После долгого дня был долгий вечер, и алый закат над Онежской губой, и розовый отблеск по илистым отмелям (был как раз час отлива), и тишина столь глубокая, что ей не мешали те звуки, которые нас окружали: плеск волн о берег или сипение сырых досок в костре. Огонь горел ярко и ало, чадил — доски, что мы собирали по берегу, пропитались мазутом, — но, странное дело, почти не согревал. Низовой ли, от моря тянущий ветер тому был причиной или просто костёр был маловат, но сидение возле огня не только не приносило покоя, как это бывало обычно, а словно ещё обостряло тревогу. Где-то в полночь костёр догорел, мы залезли в палатку, но даже сквозь дрёму и сон ощущалось холодное равнодушие Севера. Казалось, мы в мире последние люди и утром, выбравшись из палатки, даже следов человека не сможем найти на пустом берегу.

Правда, утром следы ещё были. Были дебаркадер и перевёрнутый ялик, почти утонувший в песке, и порожние бочки из-под соляры, в которые, словно в громадную флейту, гудел и посвистывал ветер. Ночная тревога не только не стихла, но даже усилилась. Я ходил неприкаянный — всё валилось из рук — и не знал, что мне делать с собою самим и с той безграничною северной ширью, что нас окружала.

— А что, у нас к чаю ничего не осталось? — спросил мой товарищ, пытаясь раздуть ещё тлевшие угли.

— Ничего, — сказал я, вспомнив, что вчера мы ужинали последнею горстью изюма.

И тут стало ясно, что в этом тревожном ознобе, который с вечера не давал нам покоя, виновен не только весь этот северный стылый простор, но и просто-напросто голод.

— Лёш, пока ты разводишь огонь, я схожу в магазин, — сказал я товарищу и зашагал в город.

Минут через десять ходьбы я стоял перед прилавком и спрашивал у круглолицей молоденькой продавщицы:

— Мне бы самых дешёвых конфет. Есть у вас что-нибудь вроде батончиков?

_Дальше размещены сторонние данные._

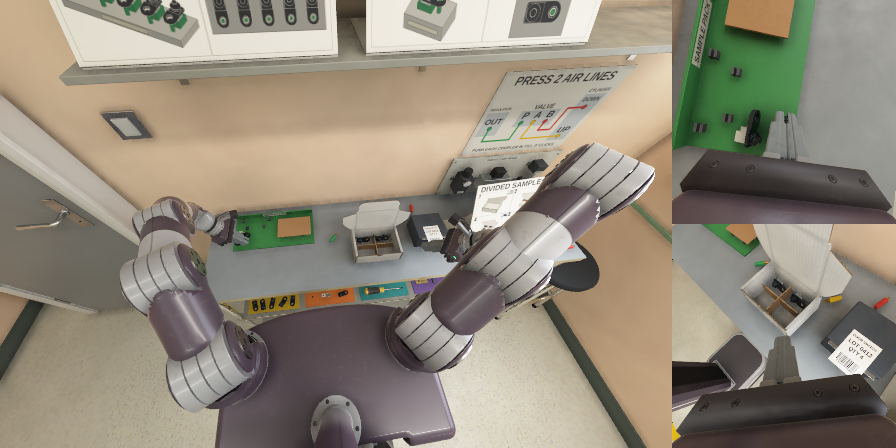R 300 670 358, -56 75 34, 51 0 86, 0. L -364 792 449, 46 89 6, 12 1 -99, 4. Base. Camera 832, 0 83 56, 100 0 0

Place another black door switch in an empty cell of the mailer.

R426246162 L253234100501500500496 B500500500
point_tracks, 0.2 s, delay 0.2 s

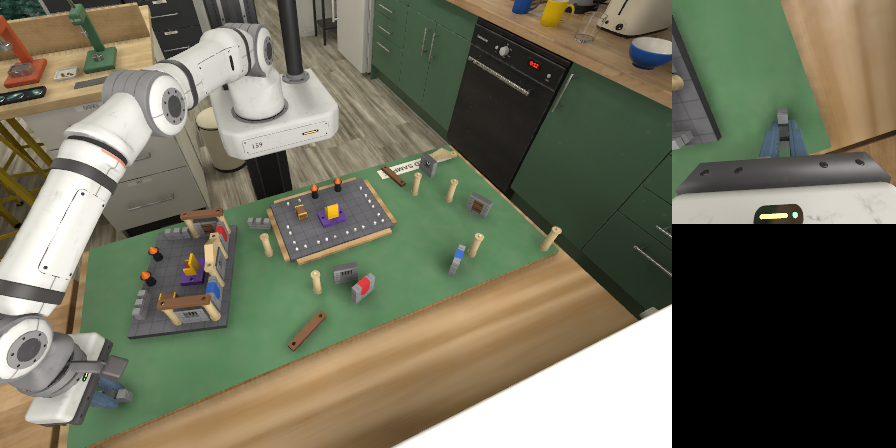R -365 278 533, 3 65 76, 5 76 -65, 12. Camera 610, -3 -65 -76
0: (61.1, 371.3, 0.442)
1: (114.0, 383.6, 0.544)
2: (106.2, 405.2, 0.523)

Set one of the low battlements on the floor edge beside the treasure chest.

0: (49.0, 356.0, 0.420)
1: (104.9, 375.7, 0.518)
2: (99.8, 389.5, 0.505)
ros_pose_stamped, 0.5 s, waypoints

— Дешёвых батончиков? — переспросила девушка и ненадолго задумалась, а потом улыбнулась: — Да, есть! Называется «Задавака».

— Как-как? — удивился я.

— «Задавака»! — И девушка засмеялась так радостно, так хорошо, что у меня даже заныло в груди. — Вам сколько взвесить?

— Ну, граммов триста…

Скоро я вышел, неся «Задаваку» в кармане и всё ещё улыбаясь. Как же мало, думал я, нужно для счастья, если всего-навсего смех милой девушки, которую я больше никогда не увижу, способен настолько переменить отношение к миру. Да, возвращался я в порт совершенно другим человеком. Всё вокруг было мне интересно: и основательные дома, их резные наличники и палисады, и непривычные деревянные тротуары, скрипуче пружинящие под сапогами, и дощатые будки для лодок почти возле каждого дома.

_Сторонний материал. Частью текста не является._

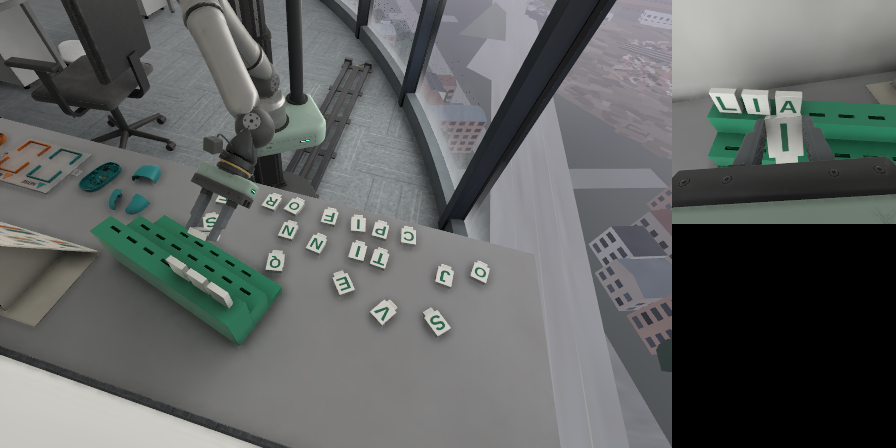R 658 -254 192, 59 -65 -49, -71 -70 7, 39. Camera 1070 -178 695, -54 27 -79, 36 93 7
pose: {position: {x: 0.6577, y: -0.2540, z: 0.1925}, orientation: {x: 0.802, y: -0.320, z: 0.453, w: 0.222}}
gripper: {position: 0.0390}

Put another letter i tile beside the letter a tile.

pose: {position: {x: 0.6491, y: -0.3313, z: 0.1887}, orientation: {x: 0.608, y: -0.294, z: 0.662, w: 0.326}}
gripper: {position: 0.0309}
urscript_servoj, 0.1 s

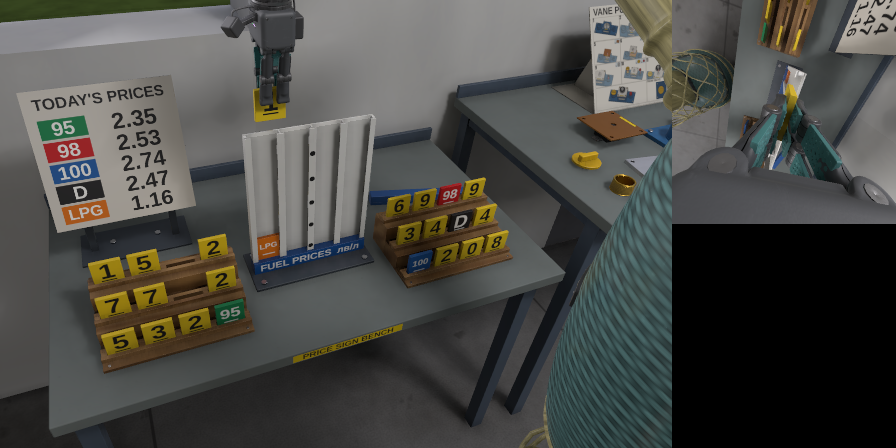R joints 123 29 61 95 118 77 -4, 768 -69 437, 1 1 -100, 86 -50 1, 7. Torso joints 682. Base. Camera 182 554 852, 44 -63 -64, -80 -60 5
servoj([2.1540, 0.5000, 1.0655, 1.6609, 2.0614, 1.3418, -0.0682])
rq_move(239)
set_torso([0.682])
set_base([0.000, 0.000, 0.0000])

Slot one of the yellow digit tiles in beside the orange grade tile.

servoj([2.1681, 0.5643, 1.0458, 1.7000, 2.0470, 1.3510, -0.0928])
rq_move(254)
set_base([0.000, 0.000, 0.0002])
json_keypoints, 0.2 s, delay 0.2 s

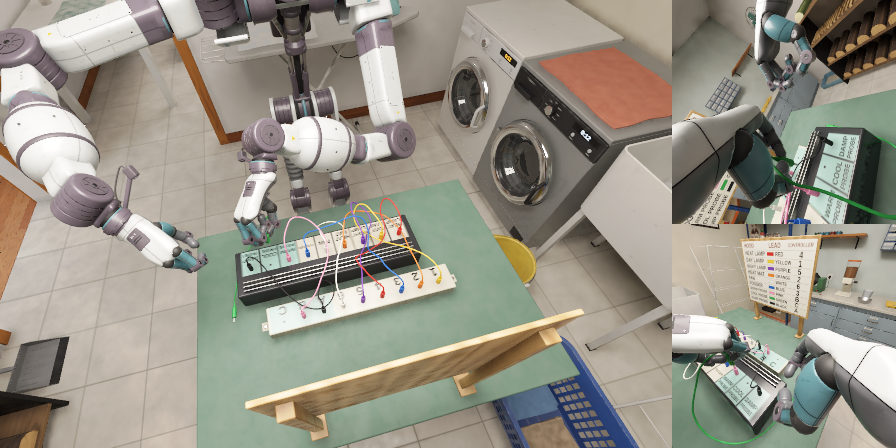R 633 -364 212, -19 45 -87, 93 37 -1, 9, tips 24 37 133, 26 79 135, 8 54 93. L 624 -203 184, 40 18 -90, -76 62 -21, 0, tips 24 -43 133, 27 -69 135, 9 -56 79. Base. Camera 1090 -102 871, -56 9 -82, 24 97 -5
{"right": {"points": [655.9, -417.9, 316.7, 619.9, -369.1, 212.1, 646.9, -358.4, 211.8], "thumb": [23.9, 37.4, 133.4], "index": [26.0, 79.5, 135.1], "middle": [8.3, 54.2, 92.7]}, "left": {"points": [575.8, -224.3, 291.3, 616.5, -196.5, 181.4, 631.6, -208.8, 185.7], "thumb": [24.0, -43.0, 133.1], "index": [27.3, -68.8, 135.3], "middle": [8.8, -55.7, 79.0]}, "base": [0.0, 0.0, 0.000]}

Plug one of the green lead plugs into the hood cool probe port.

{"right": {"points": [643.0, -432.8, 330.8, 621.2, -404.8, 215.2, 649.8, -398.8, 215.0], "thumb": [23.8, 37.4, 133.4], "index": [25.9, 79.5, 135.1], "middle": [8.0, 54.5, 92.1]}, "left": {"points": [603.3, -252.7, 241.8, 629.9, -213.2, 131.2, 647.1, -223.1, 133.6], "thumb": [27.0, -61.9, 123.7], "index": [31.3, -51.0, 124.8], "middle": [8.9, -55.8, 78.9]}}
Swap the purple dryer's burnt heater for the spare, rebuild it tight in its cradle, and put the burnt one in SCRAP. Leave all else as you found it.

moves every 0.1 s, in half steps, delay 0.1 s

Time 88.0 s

Когда я вернулся, чай был готов. Мы с другом уселись на брёвнышко, лицом к морю, чья светло-серая полоса поблёскивала на горизонте, и начали неторопливое чаепитие. С каждым терпким глотком и с каждым соевым сладким батончиком, съеденным нами, что-то в душе размягчалось, теплело; даже в ветре, что продолжал тянуть по-над берегом, что-то словно смягчилось. Он казался не так уже зол и не так равнодушен: хотелось не отворачиваться от него, как давеча, а, напротив, подставить лицо его упругим потягам.

И снова я думал о том, что вот сущая мелочь — батончик из сои, да ещё так смешно называвшийся, — а как помогает нам жить… Горсть этих мягких конфет в тёмно-красных обёртках, что я высыпал рядом с уже догоравшим костром, она и сама была словно костёр, согревающий нас. Одну «Задаваку» мы бросили рыжей собаке, крутившейся возле нашего лагеря, и она, сразу признав нас за хозяев, легла охранять нашу палатку.